Sylvia Baillie, 60, was at a neighbour’s home in Paisley when she was attacked by a Japanese Akita dog, needing so many stitches that docs lost count.
She described how she had stopped by their home after a funeral last Wednesday when the dog suddenly turned on her as she tried to leave.
Paisley Sheriff Court heard the animal also savaged a 72-year-old woman in a separate attack, ripping the flesh from her arm.
The dog, which has been in kennels since being seized by police probing the attacks, faces being put down.
And its owner, Leeanne McHugh, is facing jail after admitting responsibility over the attack.
McHugh, 35, and boyfriend Patrick Maher, 46, appeared in the dock at Paisley Sheriff Court today over the attacks.
They struck a deal with prosecutors which saw charges that the dog also attacked a baby and another woman and worried another dog dropped – in exchange for both of them admitting their guilt to a single charge under the Dangerous Dogs Act 1991.
McHugh admitted being the owner of a dog that was dangerously out of control when it attacked Baillie and left her badly hurt and scarred for life.
And her partner Maher pleaded guilty to being in charge of a dog that was dangerously out of control when it attacked his elderly aunt, Jane Darroch, and left her with “severe injury and permanent disfigurement” to her arm.
Procurator Fiscal Depute Alan Parfery told the court that Sylvia Baillie was attacked at the pair’s home in Paisley on July 13 last year.
He explained: “All parties have, tragically, had to attend a funeral that day and had been drinking during the course of the day at the funeral.
“The 60-year-old [Sylvia Baillie] made to leave the property during the course of the evening and, in the course of waving and saying goodbye, made to wave goodbye to the dog.
“She went to give the dog a kiss and, at that time, the dog bit her on the face. The dog’s jaw locked, for what’s described as a few seconds, before her daughter grabbed the dog and pulled the dog away.
“Neither [McHugh of Maher] did anything during that period of time. They were both in the room and [McHugh], the owner of the dog, did nothing during that time, albeit it was a short time.”
Maher then took the dog out of the living room and told police probing the attack that it ran away. McHugh tried to treat Baillie’s injuries and the police and ambulance were called.
Mr Parfery, prosecuting, added: “When emergency services arrived they found the 60-year-old [Sylvia Baillie] with a wound to the left side of her face.
“She had been attempting to stem some of the blood with toilet paper but ambulance workers had to apply a large pressure pad. The injury was very severe and she is permanently disfigured.
“Doctors are unable to say how many stitches were applied as they were both external – to the face – and inside her mouth.
“There were so many stitches inserted, the doctors could not say.”
Some two weeks earlier, on June 30 last year, the dog had attacked Maher’s elderly aunt, 72-year-old Jane Darroch.
Mr Parfery said Maher had been at his aunt’s home to visit her and had tied the dog up outside – and that it struck when he left.

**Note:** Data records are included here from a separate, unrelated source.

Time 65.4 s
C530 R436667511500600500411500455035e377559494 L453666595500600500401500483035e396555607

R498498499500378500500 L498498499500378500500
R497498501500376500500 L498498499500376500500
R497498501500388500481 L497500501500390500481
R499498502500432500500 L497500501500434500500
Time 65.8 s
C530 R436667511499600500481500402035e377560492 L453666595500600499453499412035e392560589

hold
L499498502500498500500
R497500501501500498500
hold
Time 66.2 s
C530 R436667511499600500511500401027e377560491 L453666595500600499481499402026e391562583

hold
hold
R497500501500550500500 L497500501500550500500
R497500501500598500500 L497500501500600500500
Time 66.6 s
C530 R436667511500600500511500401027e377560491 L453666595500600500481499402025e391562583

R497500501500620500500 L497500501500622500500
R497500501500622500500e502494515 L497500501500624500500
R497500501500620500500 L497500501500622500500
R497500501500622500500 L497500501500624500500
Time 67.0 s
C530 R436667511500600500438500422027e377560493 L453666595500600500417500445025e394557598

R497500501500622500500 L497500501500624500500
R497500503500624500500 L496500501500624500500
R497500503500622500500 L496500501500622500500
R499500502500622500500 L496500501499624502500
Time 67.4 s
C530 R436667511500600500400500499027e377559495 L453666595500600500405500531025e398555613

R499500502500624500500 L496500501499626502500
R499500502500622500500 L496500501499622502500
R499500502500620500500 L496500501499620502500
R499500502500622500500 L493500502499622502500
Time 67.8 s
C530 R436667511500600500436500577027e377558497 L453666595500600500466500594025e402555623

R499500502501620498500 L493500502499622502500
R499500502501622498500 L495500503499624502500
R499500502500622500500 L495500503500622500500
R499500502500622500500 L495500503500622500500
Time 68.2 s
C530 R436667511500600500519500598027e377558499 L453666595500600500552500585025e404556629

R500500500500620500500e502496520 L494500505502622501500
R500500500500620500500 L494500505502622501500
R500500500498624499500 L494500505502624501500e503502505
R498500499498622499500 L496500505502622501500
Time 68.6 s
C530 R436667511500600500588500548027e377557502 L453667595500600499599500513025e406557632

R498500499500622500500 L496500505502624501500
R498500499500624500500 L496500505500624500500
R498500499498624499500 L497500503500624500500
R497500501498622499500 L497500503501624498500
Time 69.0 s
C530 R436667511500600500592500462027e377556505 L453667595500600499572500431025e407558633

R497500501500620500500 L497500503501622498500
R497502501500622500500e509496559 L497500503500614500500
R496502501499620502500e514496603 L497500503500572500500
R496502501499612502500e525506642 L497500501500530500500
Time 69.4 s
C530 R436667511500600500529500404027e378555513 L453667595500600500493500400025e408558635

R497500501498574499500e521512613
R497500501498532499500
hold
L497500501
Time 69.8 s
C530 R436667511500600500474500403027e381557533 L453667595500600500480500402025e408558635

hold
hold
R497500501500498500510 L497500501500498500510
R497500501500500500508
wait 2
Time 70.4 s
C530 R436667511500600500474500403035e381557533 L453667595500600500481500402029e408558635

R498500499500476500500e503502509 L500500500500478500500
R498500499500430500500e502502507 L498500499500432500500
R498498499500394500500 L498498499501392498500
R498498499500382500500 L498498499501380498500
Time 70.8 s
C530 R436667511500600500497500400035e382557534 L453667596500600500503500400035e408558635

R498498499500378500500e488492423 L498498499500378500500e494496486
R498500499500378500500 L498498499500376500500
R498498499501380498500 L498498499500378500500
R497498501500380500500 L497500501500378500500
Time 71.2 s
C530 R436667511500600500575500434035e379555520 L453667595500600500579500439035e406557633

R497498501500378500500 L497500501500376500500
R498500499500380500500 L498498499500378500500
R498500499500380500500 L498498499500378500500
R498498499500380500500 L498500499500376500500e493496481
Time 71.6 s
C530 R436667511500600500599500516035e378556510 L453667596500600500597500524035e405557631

The prosecutor explained: “It had been tied to a pole at the bottom of an access ramp that led to the front door for about 30 minutes.
“Jane Darroch walked the accused [Maher] out of her home address and began having a conversation with him about what he was going to have for his dinner.
“She had her right hand within her jacket pocket.
“She said to the accused, ‘you better get down the road’ at which time she was bitten around the right wrist by the Akita, who appeared to come from behind her and without anything she would describe as provocation.
“She describes the dog as ‘biting down’ and that the pain was ‘unbearable’. She was able to rip her arm from the mouth of the Akita. She was in a state of distress and her arm was bleeding profusely.
“Maher asked, ‘has the dog ripped your jacket, Auntie Jane?’ and she replied, ‘it’s ripped my arm’. She was able to see the bone.”
Sheriff David Pender called for background reports on Maher and McHugh, deferred sentence until next month and continued their bail.
In July, Sylvia revealed she could no longer bring herself to look in the mirror after the horrific attack.
“I’m distraught. I’ve had flashbacks of the dog launching itself at my face and I can’t sleep. A surgeon told me that he had never seen a dog bite as bad.
“I’d been at the house and as I got up to leave I went to pat the dog on the head when it just jumped at me and bit into my face.”
The animal was throwing her from side-to-side when her daughter rushed into the room and managed to pull the animal off her.
She passed out and needed emergency surgery – during which doctors lost count of the number of stitches used.